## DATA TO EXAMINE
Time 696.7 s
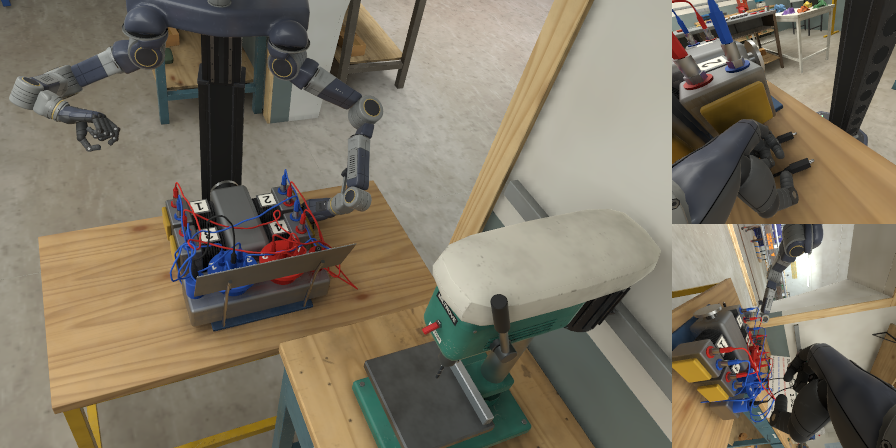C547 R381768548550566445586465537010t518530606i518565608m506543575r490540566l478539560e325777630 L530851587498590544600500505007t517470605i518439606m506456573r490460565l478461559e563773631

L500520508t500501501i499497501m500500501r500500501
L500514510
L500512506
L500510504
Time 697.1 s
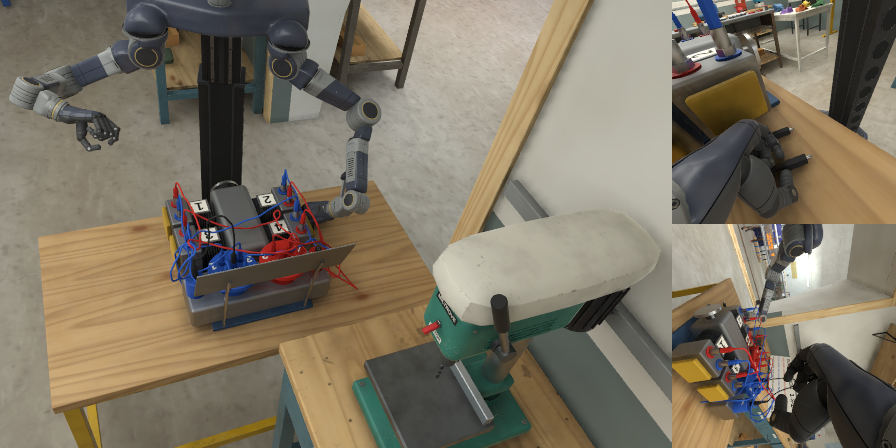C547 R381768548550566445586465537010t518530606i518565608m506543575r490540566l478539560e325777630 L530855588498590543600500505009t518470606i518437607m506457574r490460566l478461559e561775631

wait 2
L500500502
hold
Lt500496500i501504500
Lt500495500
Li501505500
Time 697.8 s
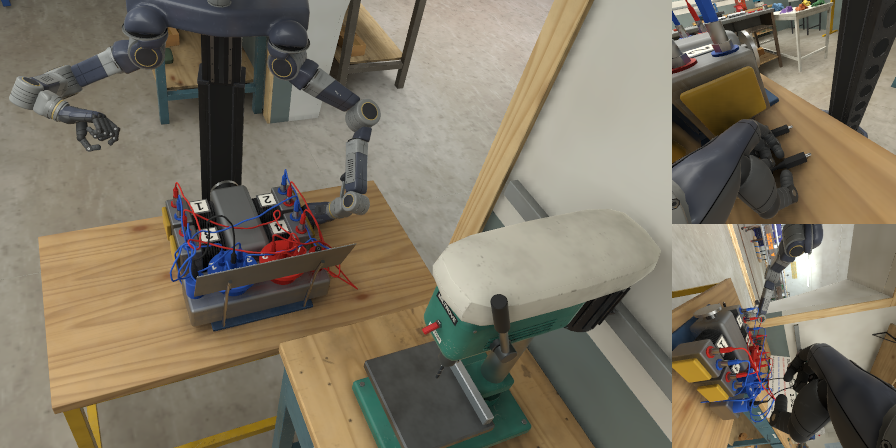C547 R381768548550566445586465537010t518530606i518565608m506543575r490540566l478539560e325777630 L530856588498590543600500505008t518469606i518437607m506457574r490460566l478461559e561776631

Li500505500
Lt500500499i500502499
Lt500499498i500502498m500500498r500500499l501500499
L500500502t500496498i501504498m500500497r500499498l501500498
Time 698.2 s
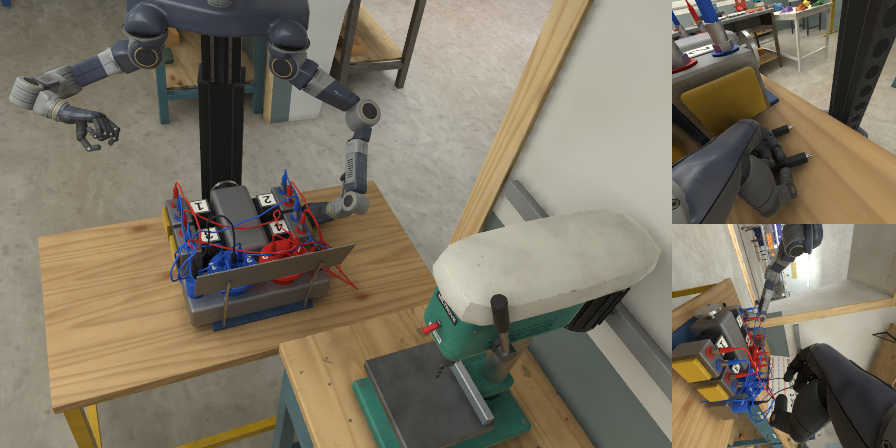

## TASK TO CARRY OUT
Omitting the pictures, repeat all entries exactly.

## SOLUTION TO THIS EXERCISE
Time 696.7 s
C547 R381768548550566445586465537010t518530606i518565608m506543575r490540566l478539560e325777630 L530851587498590544600500505007t517470605i518439606m506456573r490460565l478461559e563773631

L500520508t500501501i499497501m500500501r500500501
L500514510
L500512506
L500510504
Time 697.1 s
C547 R381768548550566445586465537010t518530606i518565608m506543575r490540566l478539560e325777630 L530855588498590543600500505009t518470606i518437607m506457574r490460566l478461559e561775631

wait 2
L500500502
hold
Lt500496500i501504500
Lt500495500
Li501505500
Time 697.8 s
C547 R381768548550566445586465537010t518530606i518565608m506543575r490540566l478539560e325777630 L530856588498590543600500505008t518469606i518437607m506457574r490460566l478461559e561776631

Li500505500
Lt500500499i500502499
Lt500499498i500502498m500500498r500500499l501500499
L500500502t500496498i501504498m500500497r500499498l501500498
Time 698.2 s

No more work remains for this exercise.